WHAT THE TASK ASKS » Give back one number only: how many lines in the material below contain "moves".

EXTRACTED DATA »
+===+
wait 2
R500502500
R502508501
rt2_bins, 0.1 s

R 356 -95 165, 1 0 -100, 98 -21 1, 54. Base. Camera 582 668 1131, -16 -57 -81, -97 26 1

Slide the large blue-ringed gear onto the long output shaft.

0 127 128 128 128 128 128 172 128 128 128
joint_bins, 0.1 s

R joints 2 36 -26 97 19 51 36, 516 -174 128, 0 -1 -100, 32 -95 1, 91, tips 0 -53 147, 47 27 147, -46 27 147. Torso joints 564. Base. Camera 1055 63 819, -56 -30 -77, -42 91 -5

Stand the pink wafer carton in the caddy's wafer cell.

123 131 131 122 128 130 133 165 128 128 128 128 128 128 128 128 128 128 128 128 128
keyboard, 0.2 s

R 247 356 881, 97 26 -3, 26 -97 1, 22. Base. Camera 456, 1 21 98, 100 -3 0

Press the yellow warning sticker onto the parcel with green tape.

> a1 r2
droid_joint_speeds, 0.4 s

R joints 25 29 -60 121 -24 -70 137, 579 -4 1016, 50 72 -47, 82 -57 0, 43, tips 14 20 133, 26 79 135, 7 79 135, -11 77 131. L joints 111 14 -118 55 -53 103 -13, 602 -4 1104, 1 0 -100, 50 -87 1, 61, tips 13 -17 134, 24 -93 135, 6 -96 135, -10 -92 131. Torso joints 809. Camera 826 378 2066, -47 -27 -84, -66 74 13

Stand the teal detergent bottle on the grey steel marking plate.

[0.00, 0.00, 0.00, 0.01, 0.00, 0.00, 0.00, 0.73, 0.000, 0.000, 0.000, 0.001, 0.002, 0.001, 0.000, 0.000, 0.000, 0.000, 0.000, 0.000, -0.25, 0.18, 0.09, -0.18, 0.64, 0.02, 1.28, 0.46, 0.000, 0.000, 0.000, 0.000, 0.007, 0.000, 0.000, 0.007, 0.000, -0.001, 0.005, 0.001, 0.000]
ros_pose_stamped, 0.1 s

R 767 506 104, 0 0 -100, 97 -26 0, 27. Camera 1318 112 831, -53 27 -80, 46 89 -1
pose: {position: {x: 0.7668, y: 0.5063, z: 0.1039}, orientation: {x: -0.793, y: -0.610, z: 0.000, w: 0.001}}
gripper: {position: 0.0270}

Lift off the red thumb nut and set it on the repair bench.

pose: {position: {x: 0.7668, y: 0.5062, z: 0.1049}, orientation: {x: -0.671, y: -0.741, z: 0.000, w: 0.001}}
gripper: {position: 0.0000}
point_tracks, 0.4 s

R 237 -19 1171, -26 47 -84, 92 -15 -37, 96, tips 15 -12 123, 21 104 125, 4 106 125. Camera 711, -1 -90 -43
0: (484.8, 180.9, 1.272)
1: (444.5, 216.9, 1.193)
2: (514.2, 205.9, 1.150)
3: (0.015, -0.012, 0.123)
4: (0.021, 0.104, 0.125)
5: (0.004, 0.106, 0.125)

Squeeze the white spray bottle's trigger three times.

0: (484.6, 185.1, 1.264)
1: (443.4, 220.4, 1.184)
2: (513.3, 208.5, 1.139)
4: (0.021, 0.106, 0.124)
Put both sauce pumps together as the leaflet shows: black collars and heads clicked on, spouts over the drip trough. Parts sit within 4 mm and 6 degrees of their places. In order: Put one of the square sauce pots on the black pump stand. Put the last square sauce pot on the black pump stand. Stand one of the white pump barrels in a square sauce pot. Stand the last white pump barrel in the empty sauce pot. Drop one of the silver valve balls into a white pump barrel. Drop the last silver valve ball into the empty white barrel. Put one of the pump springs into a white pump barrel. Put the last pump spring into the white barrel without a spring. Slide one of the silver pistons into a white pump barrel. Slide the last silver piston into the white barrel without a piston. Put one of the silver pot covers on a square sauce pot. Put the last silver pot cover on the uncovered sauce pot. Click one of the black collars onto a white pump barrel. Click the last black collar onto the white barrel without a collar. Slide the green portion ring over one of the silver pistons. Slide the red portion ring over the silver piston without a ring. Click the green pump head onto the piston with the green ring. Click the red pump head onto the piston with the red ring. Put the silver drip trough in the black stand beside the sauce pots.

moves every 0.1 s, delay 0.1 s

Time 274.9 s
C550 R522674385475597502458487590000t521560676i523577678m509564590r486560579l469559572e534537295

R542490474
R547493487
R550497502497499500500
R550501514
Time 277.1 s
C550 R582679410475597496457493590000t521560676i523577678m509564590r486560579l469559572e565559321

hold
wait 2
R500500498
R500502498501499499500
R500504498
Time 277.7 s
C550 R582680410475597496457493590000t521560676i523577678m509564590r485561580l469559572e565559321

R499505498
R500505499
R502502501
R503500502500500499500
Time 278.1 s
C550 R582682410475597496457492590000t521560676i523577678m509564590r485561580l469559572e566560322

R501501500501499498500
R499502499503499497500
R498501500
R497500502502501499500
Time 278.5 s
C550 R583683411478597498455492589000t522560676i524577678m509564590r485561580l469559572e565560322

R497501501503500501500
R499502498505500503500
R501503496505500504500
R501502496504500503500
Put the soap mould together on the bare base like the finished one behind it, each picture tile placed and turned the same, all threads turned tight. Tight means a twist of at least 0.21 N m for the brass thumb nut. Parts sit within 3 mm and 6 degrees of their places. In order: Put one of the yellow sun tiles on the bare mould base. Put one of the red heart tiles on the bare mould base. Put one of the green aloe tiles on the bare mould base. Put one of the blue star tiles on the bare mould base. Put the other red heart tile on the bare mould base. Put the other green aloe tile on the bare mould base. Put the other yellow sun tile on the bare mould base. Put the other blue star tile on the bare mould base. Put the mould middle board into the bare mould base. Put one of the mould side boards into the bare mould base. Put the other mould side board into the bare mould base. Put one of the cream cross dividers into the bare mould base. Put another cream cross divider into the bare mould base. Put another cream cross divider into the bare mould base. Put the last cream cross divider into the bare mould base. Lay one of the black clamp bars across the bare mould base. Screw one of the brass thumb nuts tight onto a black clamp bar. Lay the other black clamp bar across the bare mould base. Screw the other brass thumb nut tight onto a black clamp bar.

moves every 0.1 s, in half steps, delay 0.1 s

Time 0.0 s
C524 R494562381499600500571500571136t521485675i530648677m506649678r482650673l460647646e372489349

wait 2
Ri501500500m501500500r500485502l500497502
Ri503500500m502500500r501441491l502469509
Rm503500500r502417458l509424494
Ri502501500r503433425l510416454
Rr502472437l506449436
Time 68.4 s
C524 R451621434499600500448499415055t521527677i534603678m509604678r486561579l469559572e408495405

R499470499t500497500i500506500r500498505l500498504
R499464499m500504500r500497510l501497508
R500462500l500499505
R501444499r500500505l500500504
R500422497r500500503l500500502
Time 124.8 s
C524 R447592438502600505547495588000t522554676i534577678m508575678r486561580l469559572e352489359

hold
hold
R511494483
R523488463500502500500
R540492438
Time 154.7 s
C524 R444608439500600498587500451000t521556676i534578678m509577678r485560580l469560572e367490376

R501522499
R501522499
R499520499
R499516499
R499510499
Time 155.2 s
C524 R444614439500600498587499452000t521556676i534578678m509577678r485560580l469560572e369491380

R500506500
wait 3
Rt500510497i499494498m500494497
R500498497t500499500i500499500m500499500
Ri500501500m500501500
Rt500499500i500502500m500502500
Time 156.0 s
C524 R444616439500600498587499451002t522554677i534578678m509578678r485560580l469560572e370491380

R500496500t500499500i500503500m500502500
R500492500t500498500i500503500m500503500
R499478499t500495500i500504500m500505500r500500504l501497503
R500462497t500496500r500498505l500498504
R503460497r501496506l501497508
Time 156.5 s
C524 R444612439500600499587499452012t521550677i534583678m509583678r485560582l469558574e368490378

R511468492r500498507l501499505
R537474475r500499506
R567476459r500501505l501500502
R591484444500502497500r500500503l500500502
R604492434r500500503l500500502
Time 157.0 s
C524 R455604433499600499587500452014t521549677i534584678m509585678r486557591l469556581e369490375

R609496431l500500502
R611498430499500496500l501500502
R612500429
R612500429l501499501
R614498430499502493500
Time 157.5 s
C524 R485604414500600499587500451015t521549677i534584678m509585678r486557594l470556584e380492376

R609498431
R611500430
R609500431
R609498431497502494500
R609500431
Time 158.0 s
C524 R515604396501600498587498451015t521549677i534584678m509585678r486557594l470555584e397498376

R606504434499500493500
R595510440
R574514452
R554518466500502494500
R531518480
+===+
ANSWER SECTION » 2